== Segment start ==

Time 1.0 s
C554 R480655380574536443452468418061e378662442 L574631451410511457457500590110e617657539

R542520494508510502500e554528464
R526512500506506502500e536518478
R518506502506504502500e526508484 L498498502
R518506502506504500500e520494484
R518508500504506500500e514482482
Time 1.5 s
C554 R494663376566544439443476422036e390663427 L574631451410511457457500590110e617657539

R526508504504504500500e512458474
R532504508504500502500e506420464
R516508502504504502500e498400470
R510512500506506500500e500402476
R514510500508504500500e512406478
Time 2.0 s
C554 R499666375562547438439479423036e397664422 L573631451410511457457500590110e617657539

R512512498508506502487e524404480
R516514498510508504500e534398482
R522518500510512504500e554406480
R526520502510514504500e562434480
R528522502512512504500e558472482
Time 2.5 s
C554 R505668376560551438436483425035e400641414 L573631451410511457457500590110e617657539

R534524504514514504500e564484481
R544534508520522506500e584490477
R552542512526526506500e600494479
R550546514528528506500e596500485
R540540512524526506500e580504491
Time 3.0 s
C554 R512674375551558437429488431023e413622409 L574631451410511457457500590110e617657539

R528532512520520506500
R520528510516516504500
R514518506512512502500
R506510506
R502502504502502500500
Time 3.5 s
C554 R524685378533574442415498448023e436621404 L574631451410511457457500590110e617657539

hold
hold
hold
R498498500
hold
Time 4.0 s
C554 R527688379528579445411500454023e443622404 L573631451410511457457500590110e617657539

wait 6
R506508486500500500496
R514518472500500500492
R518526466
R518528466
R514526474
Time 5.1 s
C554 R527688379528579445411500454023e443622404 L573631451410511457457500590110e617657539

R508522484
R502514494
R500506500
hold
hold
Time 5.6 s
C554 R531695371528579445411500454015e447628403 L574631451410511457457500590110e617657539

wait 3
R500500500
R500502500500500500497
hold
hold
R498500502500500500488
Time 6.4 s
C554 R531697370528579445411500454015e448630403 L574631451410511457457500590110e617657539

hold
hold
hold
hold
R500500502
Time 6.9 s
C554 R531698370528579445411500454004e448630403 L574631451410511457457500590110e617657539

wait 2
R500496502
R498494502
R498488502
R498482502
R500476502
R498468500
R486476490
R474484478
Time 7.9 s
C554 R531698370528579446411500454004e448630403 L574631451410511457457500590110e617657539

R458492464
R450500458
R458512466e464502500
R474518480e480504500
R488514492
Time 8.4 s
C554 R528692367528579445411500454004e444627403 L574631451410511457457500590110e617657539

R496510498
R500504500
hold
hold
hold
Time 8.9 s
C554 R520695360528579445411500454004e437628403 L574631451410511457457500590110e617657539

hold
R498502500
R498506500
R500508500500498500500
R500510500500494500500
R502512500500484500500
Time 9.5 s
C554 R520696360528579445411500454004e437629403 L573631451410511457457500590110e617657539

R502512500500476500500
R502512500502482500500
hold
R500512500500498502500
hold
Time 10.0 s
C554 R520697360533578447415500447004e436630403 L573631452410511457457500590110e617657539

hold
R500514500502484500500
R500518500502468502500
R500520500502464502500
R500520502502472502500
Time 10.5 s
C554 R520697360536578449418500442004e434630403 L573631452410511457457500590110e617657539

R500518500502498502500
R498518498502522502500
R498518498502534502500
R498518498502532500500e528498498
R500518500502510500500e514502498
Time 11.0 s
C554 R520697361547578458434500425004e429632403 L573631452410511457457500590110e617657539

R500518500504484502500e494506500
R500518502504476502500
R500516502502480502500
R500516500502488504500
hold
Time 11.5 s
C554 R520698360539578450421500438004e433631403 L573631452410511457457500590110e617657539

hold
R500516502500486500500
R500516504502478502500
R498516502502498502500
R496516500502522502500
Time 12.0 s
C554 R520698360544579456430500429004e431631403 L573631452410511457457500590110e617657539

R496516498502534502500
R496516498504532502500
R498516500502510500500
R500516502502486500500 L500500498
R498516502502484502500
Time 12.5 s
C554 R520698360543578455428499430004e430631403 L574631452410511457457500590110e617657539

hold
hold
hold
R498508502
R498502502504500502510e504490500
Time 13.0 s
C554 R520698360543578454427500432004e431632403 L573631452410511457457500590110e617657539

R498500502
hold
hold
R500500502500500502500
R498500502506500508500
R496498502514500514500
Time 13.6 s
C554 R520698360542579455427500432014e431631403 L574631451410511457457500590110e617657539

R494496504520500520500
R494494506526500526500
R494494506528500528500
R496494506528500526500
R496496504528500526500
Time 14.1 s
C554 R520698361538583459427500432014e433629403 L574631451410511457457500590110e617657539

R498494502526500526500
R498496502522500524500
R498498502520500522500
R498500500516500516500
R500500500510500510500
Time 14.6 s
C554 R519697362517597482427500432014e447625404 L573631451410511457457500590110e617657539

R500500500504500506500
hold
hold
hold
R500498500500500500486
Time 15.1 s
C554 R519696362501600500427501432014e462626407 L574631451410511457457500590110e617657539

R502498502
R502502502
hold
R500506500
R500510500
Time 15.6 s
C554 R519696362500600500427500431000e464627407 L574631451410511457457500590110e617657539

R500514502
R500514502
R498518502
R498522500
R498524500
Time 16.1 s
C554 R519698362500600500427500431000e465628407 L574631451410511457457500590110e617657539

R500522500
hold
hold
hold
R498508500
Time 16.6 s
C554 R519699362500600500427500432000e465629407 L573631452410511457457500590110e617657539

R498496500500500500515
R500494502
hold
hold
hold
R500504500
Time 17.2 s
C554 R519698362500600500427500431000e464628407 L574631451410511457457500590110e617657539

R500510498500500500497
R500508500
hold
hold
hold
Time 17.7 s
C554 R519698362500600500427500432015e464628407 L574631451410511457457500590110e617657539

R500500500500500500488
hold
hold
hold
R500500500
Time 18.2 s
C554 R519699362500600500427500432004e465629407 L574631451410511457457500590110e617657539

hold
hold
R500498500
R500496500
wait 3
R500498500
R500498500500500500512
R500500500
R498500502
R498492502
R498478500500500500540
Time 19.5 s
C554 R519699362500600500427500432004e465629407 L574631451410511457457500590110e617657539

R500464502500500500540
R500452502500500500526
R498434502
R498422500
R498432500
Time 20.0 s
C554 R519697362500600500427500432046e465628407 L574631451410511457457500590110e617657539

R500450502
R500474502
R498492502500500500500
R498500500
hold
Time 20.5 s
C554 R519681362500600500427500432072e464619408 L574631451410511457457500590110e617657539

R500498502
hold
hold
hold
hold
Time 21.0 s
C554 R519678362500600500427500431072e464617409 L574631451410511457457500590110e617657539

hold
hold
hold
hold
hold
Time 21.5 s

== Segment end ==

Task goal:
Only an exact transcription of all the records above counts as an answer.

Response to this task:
Time 1.0 s
C554 R480655380574536443452468418061e378662442 L574631451410511457457500590110e617657539

R542520494508510502500e554528464
R526512500506506502500e536518478
R518506502506504502500e526508484 L498498502
R518506502506504500500e520494484
R518508500504506500500e514482482
Time 1.5 s
C554 R494663376566544439443476422036e390663427 L574631451410511457457500590110e617657539

R526508504504504500500e512458474
R532504508504500502500e506420464
R516508502504504502500e498400470
R510512500506506500500e500402476
R514510500508504500500e512406478
Time 2.0 s
C554 R499666375562547438439479423036e397664422 L573631451410511457457500590110e617657539

R512512498508506502487e524404480
R516514498510508504500e534398482
R522518500510512504500e554406480
R526520502510514504500e562434480
R528522502512512504500e558472482
Time 2.5 s
C554 R505668376560551438436483425035e400641414 L573631451410511457457500590110e617657539

R534524504514514504500e564484481
R544534508520522506500e584490477
R552542512526526506500e600494479
R550546514528528506500e596500485
R540540512524526506500e580504491
Time 3.0 s
C554 R512674375551558437429488431023e413622409 L574631451410511457457500590110e617657539

R528532512520520506500
R520528510516516504500
R514518506512512502500
R506510506
R502502504502502500500
Time 3.5 s
C554 R524685378533574442415498448023e436621404 L574631451410511457457500590110e617657539

hold
hold
hold
R498498500
hold
Time 4.0 s
C554 R527688379528579445411500454023e443622404 L573631451410511457457500590110e617657539

wait 6
R506508486500500500496
R514518472500500500492
R518526466
R518528466
R514526474
Time 5.1 s
C554 R527688379528579445411500454023e443622404 L573631451410511457457500590110e617657539

R508522484
R502514494
R500506500
hold
hold
Time 5.6 s
C554 R531695371528579445411500454015e447628403 L574631451410511457457500590110e617657539

wait 3
R500500500
R500502500500500500497
hold
hold
R498500502500500500488
Time 6.4 s
C554 R531697370528579445411500454015e448630403 L574631451410511457457500590110e617657539

hold
hold
hold
hold
R500500502
Time 6.9 s
C554 R531698370528579445411500454004e448630403 L574631451410511457457500590110e617657539

wait 2
R500496502
R498494502
R498488502
R498482502
R500476502
R498468500
R486476490
R474484478
Time 7.9 s
C554 R531698370528579446411500454004e448630403 L574631451410511457457500590110e617657539

R458492464
R450500458
R458512466e464502500
R474518480e480504500
R488514492
Time 8.4 s
C554 R528692367528579445411500454004e444627403 L574631451410511457457500590110e617657539

R496510498
R500504500
hold
hold
hold
Time 8.9 s
C554 R520695360528579445411500454004e437628403 L574631451410511457457500590110e617657539

hold
R498502500
R498506500
R500508500500498500500
R500510500500494500500
R502512500500484500500
Time 9.5 s
C554 R520696360528579445411500454004e437629403 L573631451410511457457500590110e617657539

R502512500500476500500
R502512500502482500500
hold
R500512500500498502500
hold
Time 10.0 s
C554 R520697360533578447415500447004e436630403 L573631452410511457457500590110e617657539

hold
R500514500502484500500
R500518500502468502500
R500520500502464502500
R500520502502472502500
Time 10.5 s
C554 R520697360536578449418500442004e434630403 L573631452410511457457500590110e617657539

R500518500502498502500
R498518498502522502500
R498518498502534502500
R498518498502532500500e528498498
R500518500502510500500e514502498
Time 11.0 s
C554 R520697361547578458434500425004e429632403 L573631452410511457457500590110e617657539

R500518500504484502500e494506500
R500518502504476502500
R500516502502480502500
R500516500502488504500
hold
Time 11.5 s
C554 R520698360539578450421500438004e433631403 L573631452410511457457500590110e617657539

hold
R500516502500486500500
R500516504502478502500
R498516502502498502500
R496516500502522502500
Time 12.0 s
C554 R520698360544579456430500429004e431631403 L573631452410511457457500590110e617657539

R496516498502534502500
R496516498504532502500
R498516500502510500500
R500516502502486500500 L500500498
R498516502502484502500
Time 12.5 s
C554 R520698360543578455428499430004e430631403 L574631452410511457457500590110e617657539

hold
hold
hold
R498508502
R498502502504500502510e504490500
Time 13.0 s
C554 R520698360543578454427500432004e431632403 L573631452410511457457500590110e617657539

R498500502
hold
hold
R500500502500500502500
R498500502506500508500
R496498502514500514500
Time 13.6 s
C554 R520698360542579455427500432014e431631403 L574631451410511457457500590110e617657539

R494496504520500520500
R494494506526500526500
R494494506528500528500
R496494506528500526500
R496496504528500526500
Time 14.1 s
C554 R520698361538583459427500432014e433629403 L574631451410511457457500590110e617657539

R498494502526500526500
R498496502522500524500
R498498502520500522500
R498500500516500516500
R500500500510500510500
Time 14.6 s
C554 R519697362517597482427500432014e447625404 L573631451410511457457500590110e617657539

R500500500504500506500
hold
hold
hold
R500498500500500500486
Time 15.1 s
C554 R519696362501600500427501432014e462626407 L574631451410511457457500590110e617657539

R502498502
R502502502
hold
R500506500
R500510500
Time 15.6 s
C554 R519696362500600500427500431000e464627407 L574631451410511457457500590110e617657539

R500514502
R500514502
R498518502
R498522500
R498524500
Time 16.1 s
C554 R519698362500600500427500431000e465628407 L574631451410511457457500590110e617657539

R500522500
hold
hold
hold
R498508500
Time 16.6 s
C554 R519699362500600500427500432000e465629407 L573631452410511457457500590110e617657539

R498496500500500500515
R500494502
hold
hold
hold
R500504500
Time 17.2 s
C554 R519698362500600500427500431000e464628407 L574631451410511457457500590110e617657539

R500510498500500500497
R500508500
hold
hold
hold
Time 17.7 s
C554 R519698362500600500427500432015e464628407 L574631451410511457457500590110e617657539

R500500500500500500488
hold
hold
hold
R500500500
Time 18.2 s
C554 R519699362500600500427500432004e465629407 L574631451410511457457500590110e617657539

hold
hold
R500498500
R500496500
wait 3
R500498500
R500498500500500500512
R500500500
R498500502
R498492502
R498478500500500500540
Time 19.5 s
C554 R519699362500600500427500432004e465629407 L574631451410511457457500590110e617657539

R500464502500500500540
R500452502500500500526
R498434502
R498422500
R498432500
Time 20.0 s
C554 R519697362500600500427500432046e465628407 L574631451410511457457500590110e617657539

R500450502
R500474502
R498492502500500500500
R498500500
hold
Time 20.5 s
C554 R519681362500600500427500432072e464619408 L574631451410511457457500590110e617657539

R500498502
hold
hold
hold
hold
Time 21.0 s
C554 R519678362500600500427500431072e464617409 L574631451410511457457500590110e617657539

hold
hold
hold
hold
hold
Time 21.5 s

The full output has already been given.